I’ve been a little preoccupied lately. Adventures in adulthood are abounding. Tom’s taking his GRE in just a little over a month. Then it’s applications for Psych programs. We’ll most likely end up down South. I have to say, what with the real estate and cost of living down there, I’m extremely optimistic. First Time Homebuyer’s loan, our great credit scores, student loans and such… we’ll probably wind up finding a pretty cute little house to live in. I’m really looking forward to it. Leaving friends and family up here in Washington will be tough, but it’s always been my hope to move back down South one day. My politics won’t exactly fit in so much down there. But I won’t feel nearly as timid about it. At college I learned to keep my lips buttoned because some of my opinions are extremely unpopular. I’m not exactly liberal (although not exactly conservative either), and a great many people I was in class with were self-admitted socialists. Yeah. I kept my mouth shut. Except in my British Parliamentary class. That one was fun.
Anyway, I had a dream about a house last night. Tom and I had purchased it. It was a three-story pinkish-brick home with lots of windows and a green door. It had no porch, but a stoop. It was on an acre of land with trees surrounding it. Inside it had two kitchens, so much storage space, and huge rooms. I’m wondering what the significance of the attention to storage and kitchens was about, since I really don’t think about those things often. I’m way more interested in bedrooms, bathrooms and living areas when I stalk houses online. (We all need a pastime. Don’t judge.) And I do NOT want a house with more than two stories. Just thinking about all the stairs makes me tired.
I believe dreams are significant and mean something. I don’t think they’re mystical. But Carl Jung had some plausible explanations of dreams. If I had to pick a favorite psychiatrist, it would be him. Or Katherine Horney, who basically said the exact opposite of everything Freud said. Pretty much, women don’t have genital-envy, but men do. If it had been modern day and she’d said it to his face, there would have been a snap and an “uh-uh” involved. But I digress… a lot.
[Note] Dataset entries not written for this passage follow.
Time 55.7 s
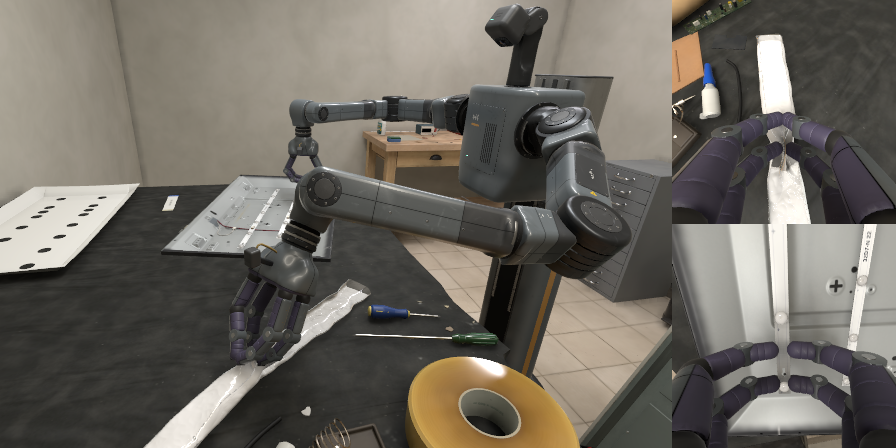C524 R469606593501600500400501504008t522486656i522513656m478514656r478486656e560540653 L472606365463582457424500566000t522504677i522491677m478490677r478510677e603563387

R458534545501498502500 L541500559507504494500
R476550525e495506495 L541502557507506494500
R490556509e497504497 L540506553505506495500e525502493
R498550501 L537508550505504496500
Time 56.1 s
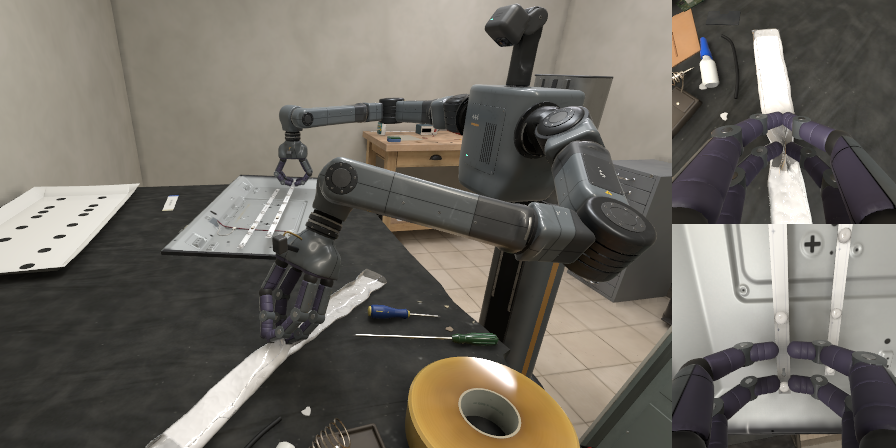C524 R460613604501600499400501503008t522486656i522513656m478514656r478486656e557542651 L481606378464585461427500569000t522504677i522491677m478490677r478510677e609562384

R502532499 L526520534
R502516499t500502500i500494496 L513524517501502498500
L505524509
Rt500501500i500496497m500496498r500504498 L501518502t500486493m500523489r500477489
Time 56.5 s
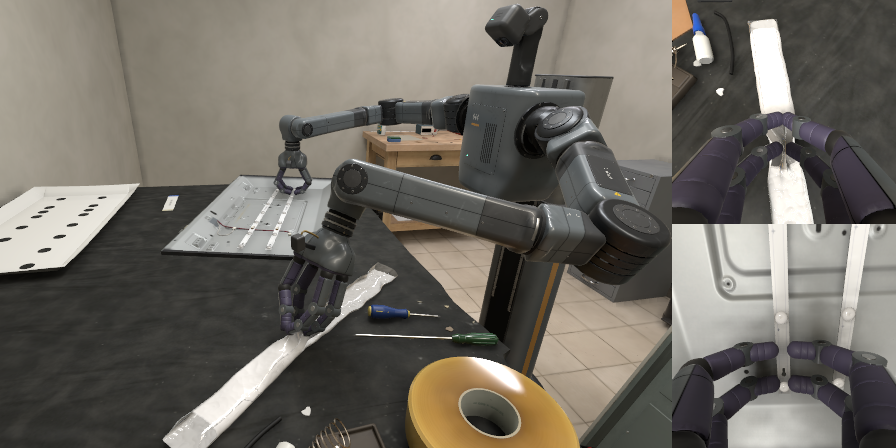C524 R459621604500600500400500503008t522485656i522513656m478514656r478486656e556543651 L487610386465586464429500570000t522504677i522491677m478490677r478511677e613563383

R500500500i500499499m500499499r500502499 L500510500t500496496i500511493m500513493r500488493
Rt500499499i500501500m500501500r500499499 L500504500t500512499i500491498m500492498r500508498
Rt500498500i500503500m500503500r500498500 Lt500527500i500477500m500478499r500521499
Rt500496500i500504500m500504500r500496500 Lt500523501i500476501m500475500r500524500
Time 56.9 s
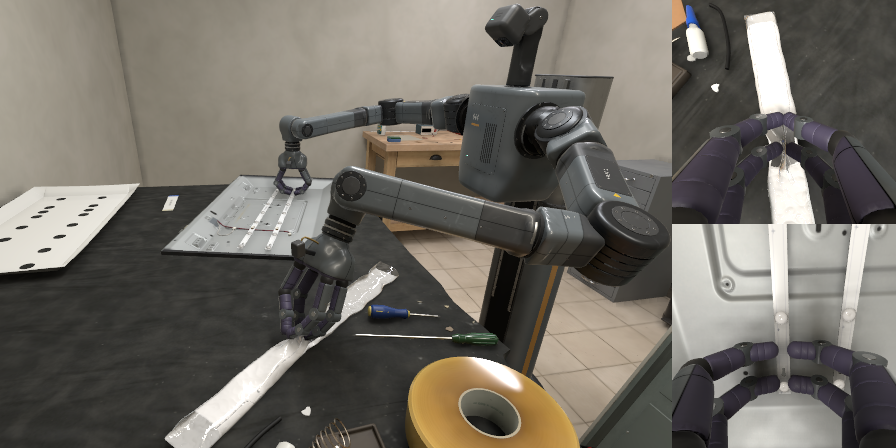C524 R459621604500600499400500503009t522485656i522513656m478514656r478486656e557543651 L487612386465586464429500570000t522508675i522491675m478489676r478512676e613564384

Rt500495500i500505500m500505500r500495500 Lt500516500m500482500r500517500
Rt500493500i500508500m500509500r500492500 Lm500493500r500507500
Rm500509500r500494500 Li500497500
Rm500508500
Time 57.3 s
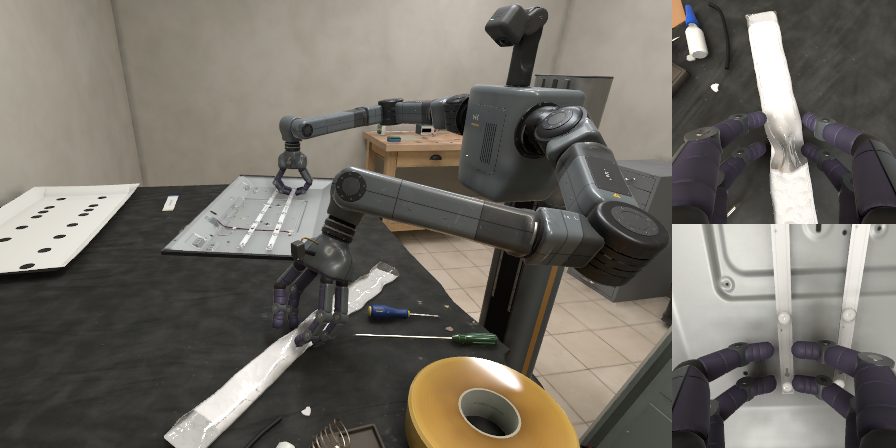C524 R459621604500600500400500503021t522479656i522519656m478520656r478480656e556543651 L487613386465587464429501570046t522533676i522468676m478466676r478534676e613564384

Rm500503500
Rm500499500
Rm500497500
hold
I’ve been iffy about the novel. Again. But Tom and I discussed perhaps going back to school for photography and changing careers within the next five years or so. Or exploring other options. But supporting our family comes first. And Tom getting his education, too. He’ll be the main source of income after we pay off the student loans. With any luck, that’ll give me some liberty to look into a career change. He’s so supportive. Just wants me to be happy. I couldn’t ask for a better partner.